In a brief onstage conversation with IT Minister Ashwini Vaishnaw, OpenAI CEO Sam Altman said that his remarks in 2022 that it was “hopeless” for Indian firms to compete with the United States on building a foundational Artificial Intelligence model were “taken out of context”. Those remarks have been in focus since the Chinese firm DeepSeek managed to build a foundational model at par with OpenAI and other leading firms’ AI models at a fraction of the cost. OpenAI was “really excited to do a lot more together” in India, Mr. Altman said.
Mr. Altman cited so-called small language models, which are less expensive to build, and also acknowledged the decreases in cost that training AI models had undergone. “It’s still expensive to train” advanced AI models, Mr. Altman conceded, adding that “to stay at the frontier, costs will rise on an exponential curve, but also the returns to increase in intelligence are exponential in terms of the economic value, the scientific value that you can create.”

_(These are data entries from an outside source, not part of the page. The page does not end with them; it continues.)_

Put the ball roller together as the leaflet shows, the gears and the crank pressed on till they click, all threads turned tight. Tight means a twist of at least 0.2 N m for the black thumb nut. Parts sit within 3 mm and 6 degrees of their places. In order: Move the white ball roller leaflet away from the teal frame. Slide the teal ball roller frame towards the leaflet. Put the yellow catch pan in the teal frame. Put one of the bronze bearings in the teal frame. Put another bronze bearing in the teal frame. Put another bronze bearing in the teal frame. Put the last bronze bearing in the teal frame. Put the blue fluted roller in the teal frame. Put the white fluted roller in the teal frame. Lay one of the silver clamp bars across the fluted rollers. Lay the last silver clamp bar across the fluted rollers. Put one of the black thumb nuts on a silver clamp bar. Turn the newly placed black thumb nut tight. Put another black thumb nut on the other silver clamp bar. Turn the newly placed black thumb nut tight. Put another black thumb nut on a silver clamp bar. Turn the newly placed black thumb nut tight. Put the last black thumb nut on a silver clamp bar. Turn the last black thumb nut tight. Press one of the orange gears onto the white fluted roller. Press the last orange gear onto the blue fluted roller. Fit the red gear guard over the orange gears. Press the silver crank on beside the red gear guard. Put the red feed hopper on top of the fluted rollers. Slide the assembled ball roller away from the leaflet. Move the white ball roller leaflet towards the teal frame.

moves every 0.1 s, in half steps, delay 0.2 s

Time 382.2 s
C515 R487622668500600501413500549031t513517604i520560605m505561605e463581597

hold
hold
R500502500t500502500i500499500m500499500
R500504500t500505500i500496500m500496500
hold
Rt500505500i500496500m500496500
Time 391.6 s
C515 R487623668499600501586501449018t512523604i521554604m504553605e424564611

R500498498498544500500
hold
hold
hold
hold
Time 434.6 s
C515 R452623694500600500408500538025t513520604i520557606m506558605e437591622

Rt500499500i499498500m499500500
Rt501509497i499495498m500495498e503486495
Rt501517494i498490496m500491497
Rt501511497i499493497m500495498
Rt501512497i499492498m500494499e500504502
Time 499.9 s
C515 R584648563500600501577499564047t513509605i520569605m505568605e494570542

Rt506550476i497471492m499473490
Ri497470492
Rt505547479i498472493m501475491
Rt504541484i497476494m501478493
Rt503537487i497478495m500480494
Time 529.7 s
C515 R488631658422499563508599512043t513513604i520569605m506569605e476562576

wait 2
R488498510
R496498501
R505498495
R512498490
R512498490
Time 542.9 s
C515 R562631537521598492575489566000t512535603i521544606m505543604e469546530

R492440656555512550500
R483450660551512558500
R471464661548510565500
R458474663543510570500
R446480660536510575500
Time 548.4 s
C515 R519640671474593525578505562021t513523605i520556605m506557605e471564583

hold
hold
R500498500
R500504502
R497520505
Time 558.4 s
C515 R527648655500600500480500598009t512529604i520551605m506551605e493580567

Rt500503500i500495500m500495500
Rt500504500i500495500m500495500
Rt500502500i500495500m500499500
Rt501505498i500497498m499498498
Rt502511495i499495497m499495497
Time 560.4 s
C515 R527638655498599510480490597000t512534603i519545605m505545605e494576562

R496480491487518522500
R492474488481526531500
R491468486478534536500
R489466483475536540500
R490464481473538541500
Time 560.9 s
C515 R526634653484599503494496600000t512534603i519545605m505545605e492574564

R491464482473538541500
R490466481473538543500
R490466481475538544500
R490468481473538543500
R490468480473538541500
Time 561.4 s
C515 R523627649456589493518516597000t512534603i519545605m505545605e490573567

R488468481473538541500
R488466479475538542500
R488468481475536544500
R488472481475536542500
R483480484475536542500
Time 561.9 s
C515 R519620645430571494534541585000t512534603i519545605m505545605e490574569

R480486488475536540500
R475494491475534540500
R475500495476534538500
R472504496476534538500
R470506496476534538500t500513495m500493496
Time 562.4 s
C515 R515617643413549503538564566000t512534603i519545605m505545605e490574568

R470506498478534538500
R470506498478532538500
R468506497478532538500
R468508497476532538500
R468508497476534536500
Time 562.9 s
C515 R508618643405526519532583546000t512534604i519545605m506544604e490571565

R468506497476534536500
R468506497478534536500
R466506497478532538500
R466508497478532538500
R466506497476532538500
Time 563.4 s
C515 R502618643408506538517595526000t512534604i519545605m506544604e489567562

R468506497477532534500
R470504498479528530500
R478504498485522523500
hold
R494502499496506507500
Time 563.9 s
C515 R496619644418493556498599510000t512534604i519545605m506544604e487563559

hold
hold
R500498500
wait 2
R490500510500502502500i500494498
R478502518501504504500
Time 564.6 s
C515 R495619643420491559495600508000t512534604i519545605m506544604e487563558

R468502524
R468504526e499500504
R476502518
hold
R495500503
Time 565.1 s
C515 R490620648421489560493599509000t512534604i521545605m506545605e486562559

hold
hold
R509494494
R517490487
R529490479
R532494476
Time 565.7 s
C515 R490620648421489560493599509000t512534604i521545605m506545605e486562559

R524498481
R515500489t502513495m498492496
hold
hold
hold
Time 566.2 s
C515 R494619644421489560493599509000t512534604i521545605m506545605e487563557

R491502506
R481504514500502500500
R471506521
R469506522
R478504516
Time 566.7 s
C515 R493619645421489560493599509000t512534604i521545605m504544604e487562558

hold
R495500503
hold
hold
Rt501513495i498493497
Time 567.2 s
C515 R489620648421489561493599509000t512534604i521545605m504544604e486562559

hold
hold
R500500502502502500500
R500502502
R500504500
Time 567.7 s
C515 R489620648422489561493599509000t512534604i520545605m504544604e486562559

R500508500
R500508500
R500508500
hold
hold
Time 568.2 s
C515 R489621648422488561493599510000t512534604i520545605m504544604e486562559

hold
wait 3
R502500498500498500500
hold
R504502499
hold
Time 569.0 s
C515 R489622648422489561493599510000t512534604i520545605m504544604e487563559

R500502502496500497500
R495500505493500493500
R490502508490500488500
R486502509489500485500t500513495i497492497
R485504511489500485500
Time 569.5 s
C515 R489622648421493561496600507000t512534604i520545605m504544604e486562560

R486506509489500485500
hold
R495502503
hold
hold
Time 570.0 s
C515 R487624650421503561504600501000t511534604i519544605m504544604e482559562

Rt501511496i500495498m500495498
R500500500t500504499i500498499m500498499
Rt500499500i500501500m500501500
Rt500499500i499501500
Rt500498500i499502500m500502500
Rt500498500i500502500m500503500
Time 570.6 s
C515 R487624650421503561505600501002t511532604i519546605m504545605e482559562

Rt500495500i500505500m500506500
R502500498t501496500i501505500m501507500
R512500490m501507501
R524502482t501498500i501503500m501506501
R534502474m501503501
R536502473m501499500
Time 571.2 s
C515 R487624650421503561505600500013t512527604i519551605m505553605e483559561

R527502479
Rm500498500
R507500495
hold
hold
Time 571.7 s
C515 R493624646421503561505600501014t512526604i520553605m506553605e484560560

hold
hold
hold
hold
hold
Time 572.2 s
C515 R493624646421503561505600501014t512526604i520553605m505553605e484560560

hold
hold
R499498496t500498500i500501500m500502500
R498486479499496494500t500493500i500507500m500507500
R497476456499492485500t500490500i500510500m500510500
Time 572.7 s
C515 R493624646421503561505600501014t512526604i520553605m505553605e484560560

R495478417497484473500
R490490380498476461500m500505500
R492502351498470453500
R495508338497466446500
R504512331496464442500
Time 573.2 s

The cost of one “unit of intelligence,” Mr. Altman said, is falling tenfold annually. “Our young entrepreneurs and our startups are really, really focused on getting that next level of [cost reduction],” Mr. Vaishnaw said, citing the Chandrayaan Mission’s low cost. “Of course, we are creating certain very good data sets which will be used for training the models in an Indian context in terms of language and the cultural and regional nuances within the country,” Mr. Vaishnaw said.
Mr. Altman also spoke of the firm’s new deep research model, and hoped to make a lot of intellectually taxing work far more efficient, especially in research fields. “If you are a scientist trying to cure some disease, deep research is surely not going to cure that disease on its own,” Mr. Altman said. “But if you can farm out the tasks that took you a lot of time but were lower value” like literature reviews or equipment ordering instructions, “maybe you can be twice as efficient.”